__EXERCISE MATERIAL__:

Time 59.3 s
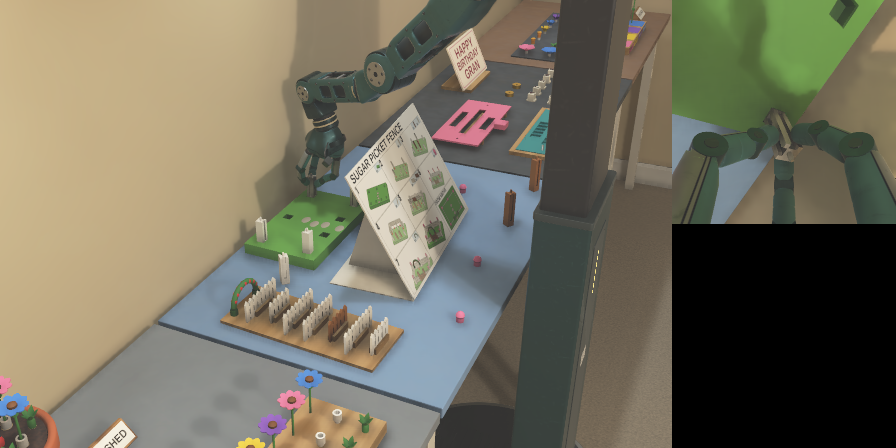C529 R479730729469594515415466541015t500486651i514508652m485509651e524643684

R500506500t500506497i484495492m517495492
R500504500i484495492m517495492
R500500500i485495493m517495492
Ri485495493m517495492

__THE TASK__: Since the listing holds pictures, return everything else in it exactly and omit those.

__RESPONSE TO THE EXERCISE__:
Time 59.3 s
C529 R479730729469594515415466541015t500486651i514508652m485509651e524643684

R500506500t500506497i484495492m517495492
R500504500i484495492m517495492
R500500500i485495493m517495492
Ri485495493m517495492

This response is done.